Не в силах вспоминать об этом, она заплакала в подушку.
— Дочка, ты о чем? Дочка?
Отец в одном белье стоял над ее кроватью.
— Ты чего, маленькая? Ну, чего ты? — тревожно спрашивал он. — Ну, мы не будем больше ссориться! Ну, не будем! Ах ты, ветки зеленые! Ах ты! И мать уехала! Ну, дочка, ну, будем с тобой дружиться!
Он думал, что она плачет из-за него. Какой глупый все-таки человек! Станет она плакать из-за пары шлепков! Там, в подвальной комнате, лежит человек без обеих ног, и она хотела бы отдать ему свои ноги. Она плакала о нем и Мане. И, вспомнив, как она желала им зла, плакала еще горше.

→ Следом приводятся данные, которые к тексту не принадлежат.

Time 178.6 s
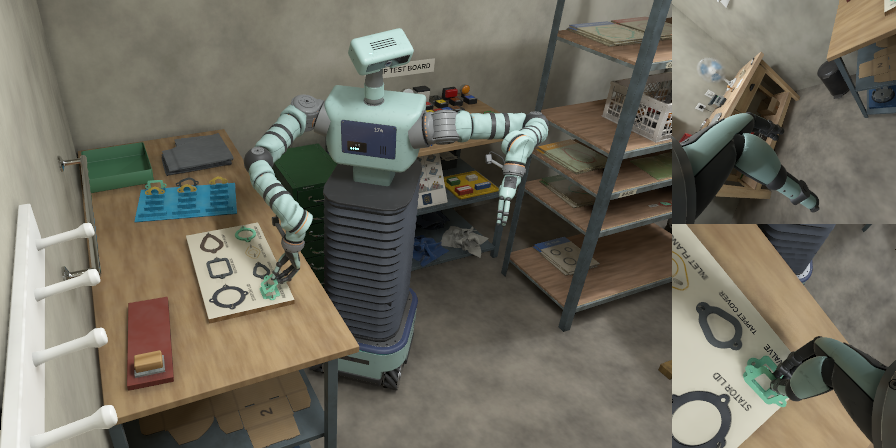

Отец окончательно растерялся. Он мог командовать тысячами людей, понимал их, плохих и хороших, молодых и старых. Но вот здесь, на постели, рыдало непонятное существо с отцовскими широкими скулами и темными волосами, со светлыми русскими глазами матери, похожее на них обоих и не похожее ни на кого из них. Он считал, что она забалована, черства и ничего на чувствует, и два дня она действительно ходила бесчувственной, с холодными, как у взрослой, глазами, а вот теперь ночью рыдает так горько, так по-детски, что сердце переворачивается. Ведь она была хорошей девочкой в горах. Когда он приезжал, он видел, что ее любили и взрослые и дети. И все его подарки она тут же раздавала кому попало. А он побил ее. «Такой большой — такую маленькую!» — как она это сказала! Разве можно ударить такое создание? Такое… Ах, ветки зеленые!..
Отец сел на корточки возле кровати.
— Дочка! Ну, я больше не буду! Дочка! Ведь ты сама напросилась! Ну, давай по-честному! Я, честное слово, не собирался! Да ведь ты что выделываешь? И на хочешь, да шлепнешь! Ну, давай забудем! Ну, маленькая! Ну, скажи мне, чего ты хочешь?
Отец был не очень умный, но добрый человек. Он не понимал, отчего она плачет, и воображал, что она станет плакать от шлепков. Но он был готов на все. Она от души простила его, но тут же учла все выгоды своего положения.